Users are rightly wondering what’s the point of having a 3rd-party authenticator app set up if Twitter still sends out text messages with the codes.  

Twitter, for its part, is staying silent on the matter. 

We reached out to the company and exchanged multiple emails with numerous employees who all categorically refused to explain if there was any way to disable SMS-based 2FA verification codes while maintaining a 3rd-party authenticator app, as well as why that would be the case.

One spokesperson simply responded the company had “nothing to share on our 2FA beyond what’s in our help center.” To be clear, the help center does not address this issue. 

What about just deleting your phone number from your Twitter account? Then it can’t send you texts, right? Go ahead, but then you can no longer use the 3rd-party authenticator app. 

The company, through spokespersons, also refused to comment on the SS7 exploit rendering SMS vulnerable to hackers.

Why this matters

For the average Twitter user, a text message-based verification code — despite its flaws — is a great added layer of security.
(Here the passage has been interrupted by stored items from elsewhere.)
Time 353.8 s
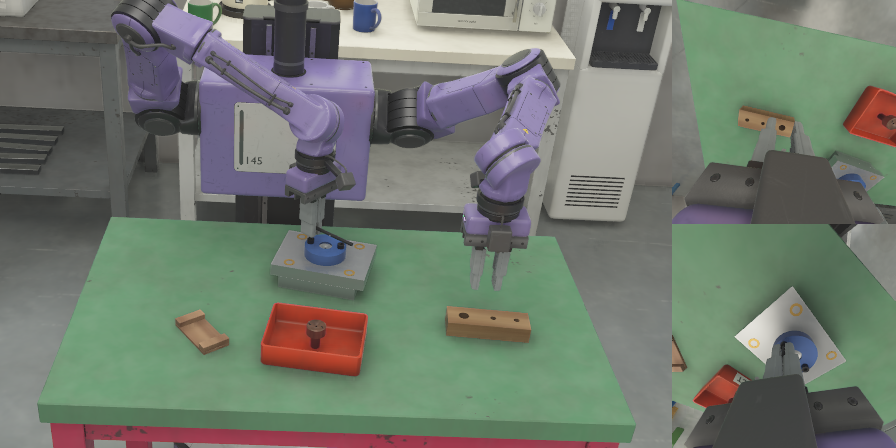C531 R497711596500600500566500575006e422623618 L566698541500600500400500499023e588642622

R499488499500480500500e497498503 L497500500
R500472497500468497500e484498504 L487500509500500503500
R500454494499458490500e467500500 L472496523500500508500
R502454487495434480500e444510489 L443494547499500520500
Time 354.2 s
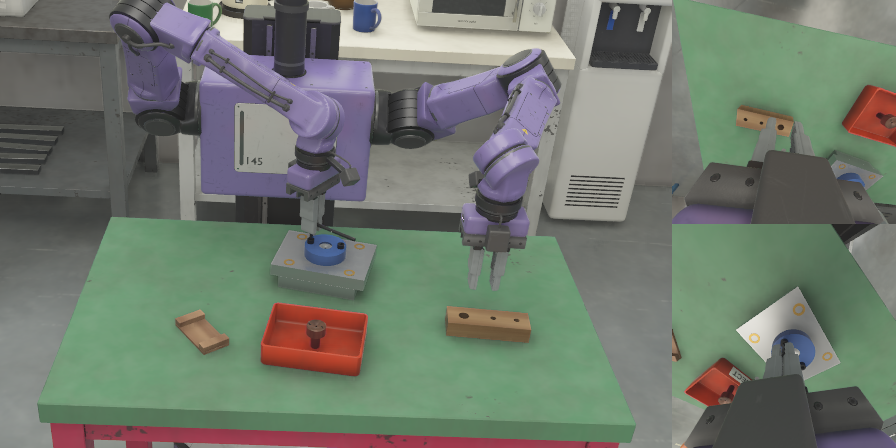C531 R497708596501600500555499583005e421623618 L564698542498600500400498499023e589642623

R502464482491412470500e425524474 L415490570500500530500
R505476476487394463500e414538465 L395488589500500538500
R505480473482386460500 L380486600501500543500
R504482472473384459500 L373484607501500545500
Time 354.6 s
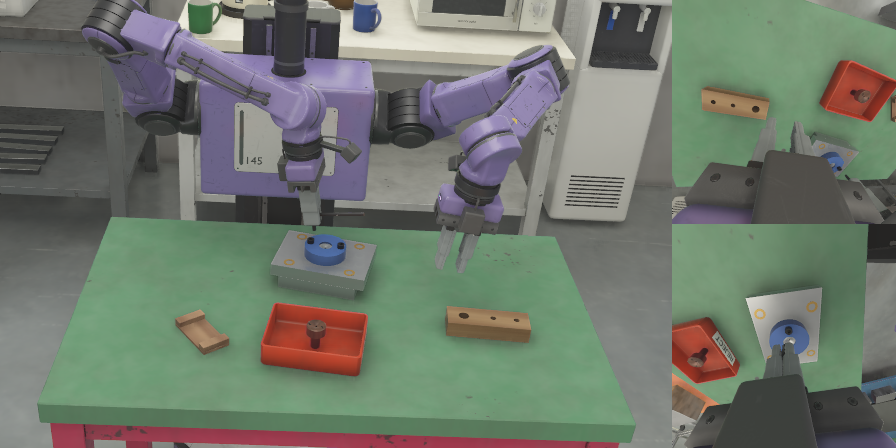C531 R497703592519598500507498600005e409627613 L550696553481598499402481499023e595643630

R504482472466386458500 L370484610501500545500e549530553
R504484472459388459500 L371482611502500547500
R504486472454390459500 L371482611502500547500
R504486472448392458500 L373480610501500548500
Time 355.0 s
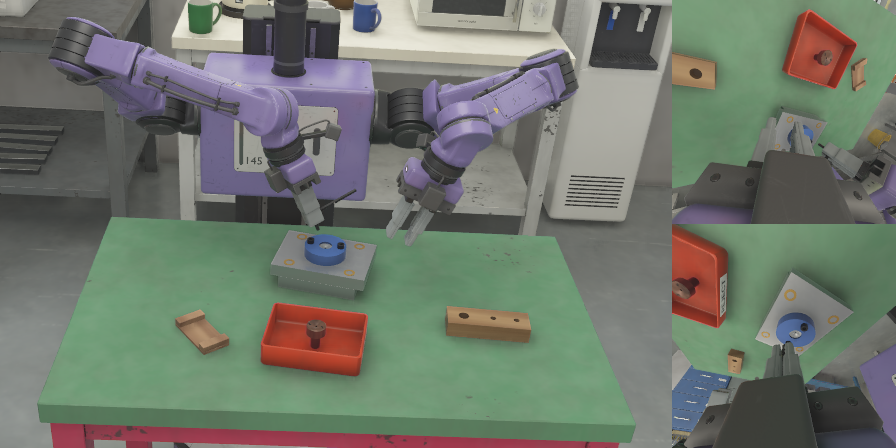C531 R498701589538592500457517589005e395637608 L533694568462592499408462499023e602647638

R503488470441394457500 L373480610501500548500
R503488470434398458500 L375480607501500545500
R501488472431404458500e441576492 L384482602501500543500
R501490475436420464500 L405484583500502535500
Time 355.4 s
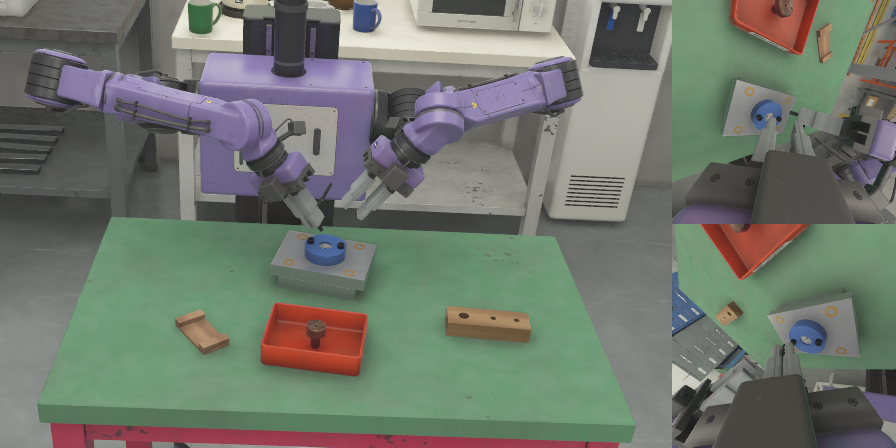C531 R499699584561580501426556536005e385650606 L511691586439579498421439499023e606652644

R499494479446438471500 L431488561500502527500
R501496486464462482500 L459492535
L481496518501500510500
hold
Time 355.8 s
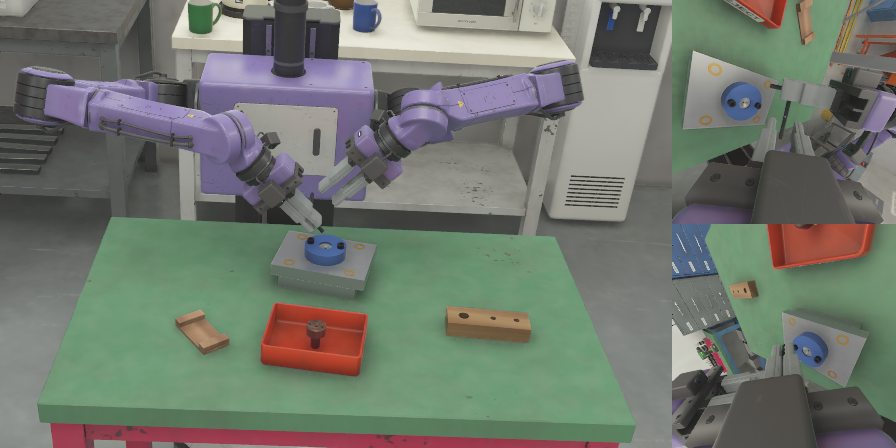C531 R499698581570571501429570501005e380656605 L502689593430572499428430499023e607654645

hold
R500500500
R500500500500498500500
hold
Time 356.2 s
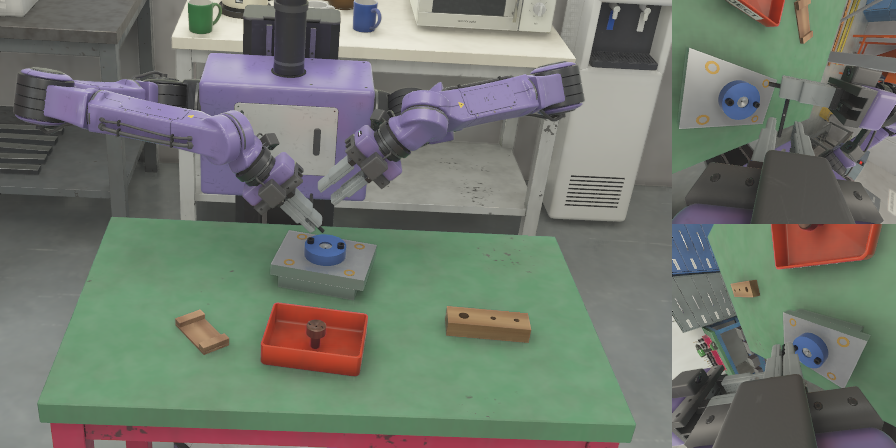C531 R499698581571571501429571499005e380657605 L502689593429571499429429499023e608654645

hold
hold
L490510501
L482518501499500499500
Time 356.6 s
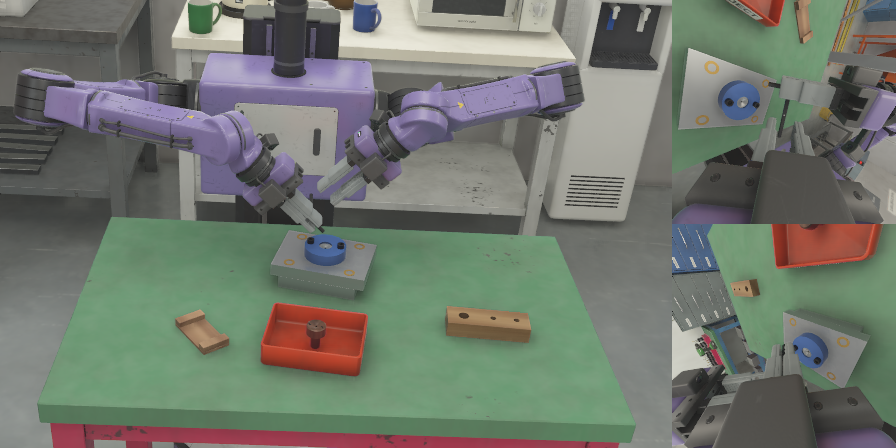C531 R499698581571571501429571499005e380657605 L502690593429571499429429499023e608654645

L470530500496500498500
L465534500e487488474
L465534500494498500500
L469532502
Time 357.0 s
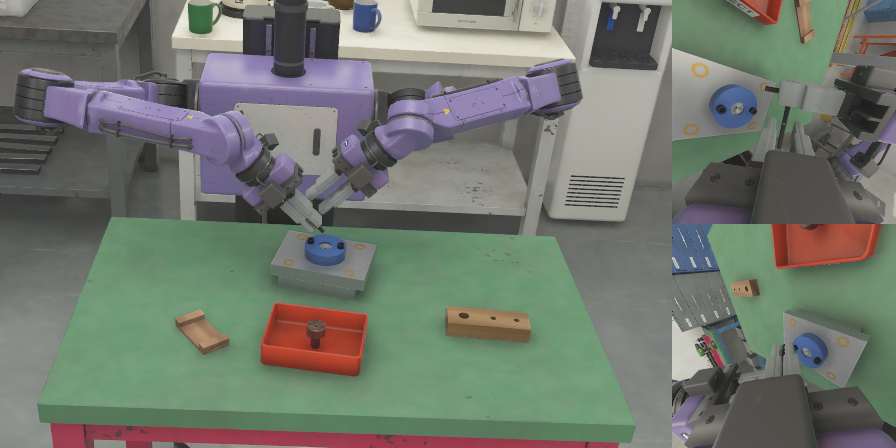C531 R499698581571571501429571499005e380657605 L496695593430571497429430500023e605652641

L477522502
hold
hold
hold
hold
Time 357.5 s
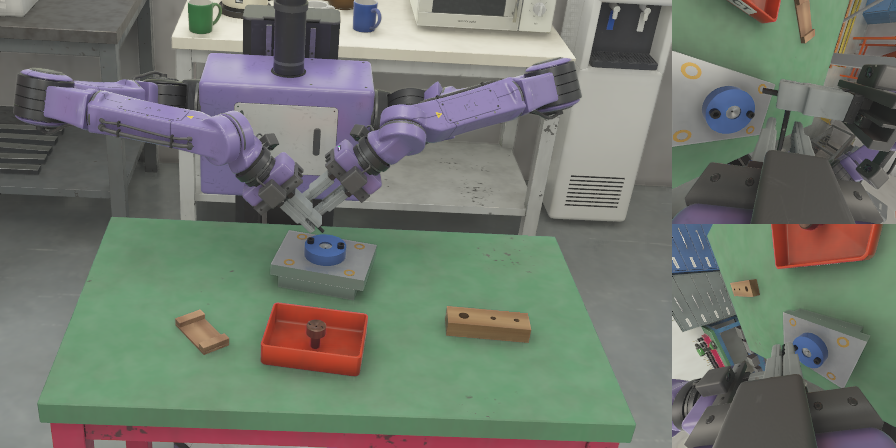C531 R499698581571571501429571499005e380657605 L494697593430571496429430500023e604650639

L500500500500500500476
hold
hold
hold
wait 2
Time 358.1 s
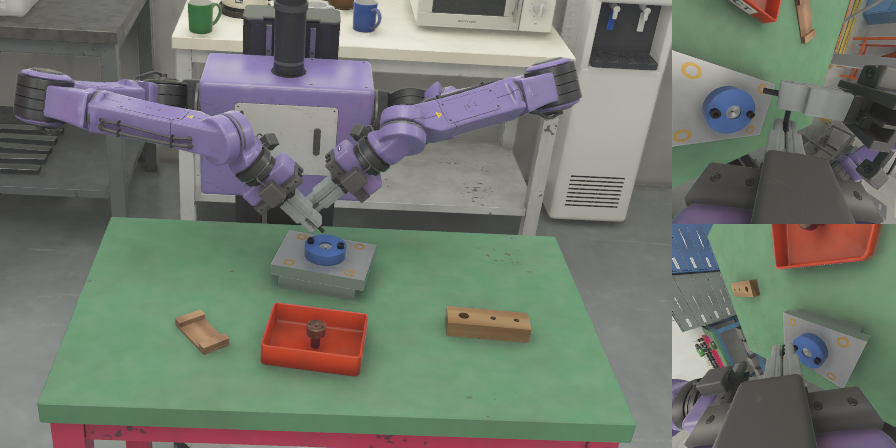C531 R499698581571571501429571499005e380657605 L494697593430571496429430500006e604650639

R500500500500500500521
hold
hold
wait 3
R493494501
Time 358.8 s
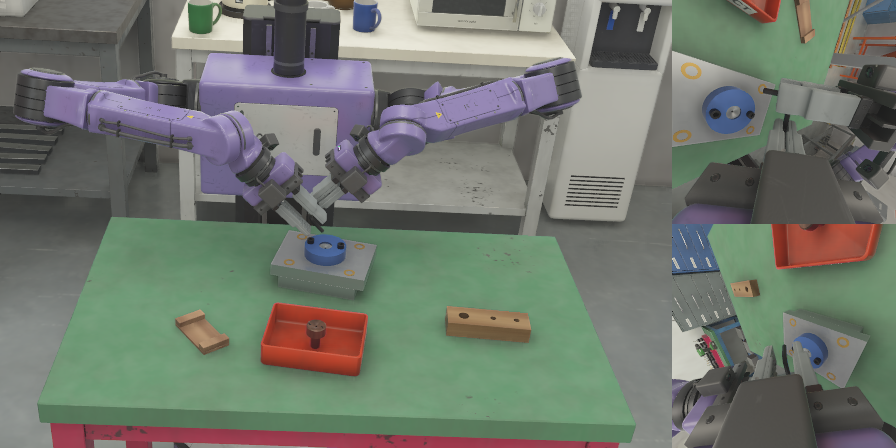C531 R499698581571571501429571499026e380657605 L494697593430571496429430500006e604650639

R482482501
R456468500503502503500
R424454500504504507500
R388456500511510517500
However, as demonstrated by the criminals that emptied bank accounts in January, a determined hacker can bypass this security measure. 

And maybe this is just a bug affecting some users’ accounts, and not each and every one of Twitter’s users with 3rd-party 2FA apps. Twitter’s refusal to discuss the matter, however, means we don’t know. 

For you and me, this might not be that big of a deal at the end of the day. For celebrities, politicians, and members of the Silicon Valley elite? Well, that’s a different matter — and it’s one that Twitter should quickly address.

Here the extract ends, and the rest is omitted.